А враги, разумеется, не кончались. Им крайне важно было удержать
линию фронта, они знали цену и были готовы платить.
Следующего германца я принял на нож. Всадил лезвие ему в левый
бок, под ребра, и повторил процедуру несколько раз, для большей
доходчивости. Схватил винтовку, выпавшую из его рук, пристрелил еще
двоих, и тут мне самому прилетело.
пуля попала в колено, и нога сразу же перестала меня держать. Я
рухнул на грязную, уже пропитавшуюся кровью землю.
Боли я не чувствовал, я знал, что она придет чуть позже, и тогда
уже никуда от нее не денешься. И если меня вовремя не доставят к
полковому целителю, я на всю жизнь останусь хромым, потому как я
видел, что пуля раздробила коленную чашечку.

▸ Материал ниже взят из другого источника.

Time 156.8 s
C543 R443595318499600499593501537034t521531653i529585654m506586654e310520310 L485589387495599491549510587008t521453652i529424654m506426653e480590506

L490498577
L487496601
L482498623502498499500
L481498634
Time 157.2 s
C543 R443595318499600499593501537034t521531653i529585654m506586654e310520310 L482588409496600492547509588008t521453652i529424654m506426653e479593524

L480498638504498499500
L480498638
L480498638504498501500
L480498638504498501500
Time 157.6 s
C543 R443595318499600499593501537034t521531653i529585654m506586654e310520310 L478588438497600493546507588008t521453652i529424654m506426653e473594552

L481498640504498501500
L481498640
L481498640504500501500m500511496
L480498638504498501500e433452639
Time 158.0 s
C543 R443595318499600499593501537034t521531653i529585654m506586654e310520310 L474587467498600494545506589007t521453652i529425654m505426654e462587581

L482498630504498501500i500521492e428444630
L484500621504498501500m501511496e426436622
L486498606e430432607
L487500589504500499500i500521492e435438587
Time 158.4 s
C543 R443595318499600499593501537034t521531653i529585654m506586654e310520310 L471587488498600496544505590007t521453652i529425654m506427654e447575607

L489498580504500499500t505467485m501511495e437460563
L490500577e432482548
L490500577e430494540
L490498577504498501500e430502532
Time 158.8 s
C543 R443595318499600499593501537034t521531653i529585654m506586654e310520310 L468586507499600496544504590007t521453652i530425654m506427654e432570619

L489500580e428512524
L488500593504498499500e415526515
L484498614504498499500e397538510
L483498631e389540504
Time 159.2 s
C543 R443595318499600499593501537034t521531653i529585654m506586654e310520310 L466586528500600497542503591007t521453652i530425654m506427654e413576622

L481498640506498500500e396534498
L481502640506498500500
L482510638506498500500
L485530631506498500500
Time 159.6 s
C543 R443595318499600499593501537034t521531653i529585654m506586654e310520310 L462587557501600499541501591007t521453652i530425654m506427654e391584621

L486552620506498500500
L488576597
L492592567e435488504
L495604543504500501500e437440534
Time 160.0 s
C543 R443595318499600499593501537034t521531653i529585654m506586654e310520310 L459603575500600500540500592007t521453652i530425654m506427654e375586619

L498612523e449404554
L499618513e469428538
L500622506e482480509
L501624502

Правда, шансы на продолжительную жизнь у меня были минимальными
и таяли с каждым мигом.
Мы теряли позицию.
Германцев вокруг становилось все больше. Я дотянулся до
винтовки, снял еще одного, но это уже неточно, потому что голова у
меня кружилась и перед глазами все плыло. А потом несколько человек
спрыгнули в траншею, на дне которой я лежал, и чьи-то ноги прошлись
по всему моему телу, и в этот момент как раз пришла боль в колене,
но длилась она недолго, ровно до тех пор, пока чей-то милосердный
ботинок не наступил мне на голову.
***
Я лежал на сырой земле. Руки связаны за спиной, на глазах —
плотная повязка, так что не поймешь, день сейчас или ночь. Этот
день или уже следующий? Сколько я провалялся без сознания?
Тело превратилось в один пульсирующий комок боли, и даже трудно
было определить, откуда именно она исходит. Казалось, что болело
вообще все, весь организм целиком. Но, судя по тому, что я не истек
кровью, какую—то минимальную первую помощь мне все-таки
оказали.
Плен?
Я был уверен, что это ненадолго.
Таких, как я, в плен не берут. Как только они узнают, к какому
роду я принадлежу, мне сразу же пустят пулю в лоб. Или в затылок, в
зависимости от того, где человек с пистолетом будет стоять в момент
получения новостей. И даже выводить меня на улицу и искать
ближайшую стенку никто не станет.
В плену нас держать слишком опасно, ибо не существует никаких
средств контроля.
В давние времена плененные аристократы могли дать слово, что не
будут ничего предпринимать против своих пленителей в обмен на
сохранение жизни, и, говорят, что это даже работало.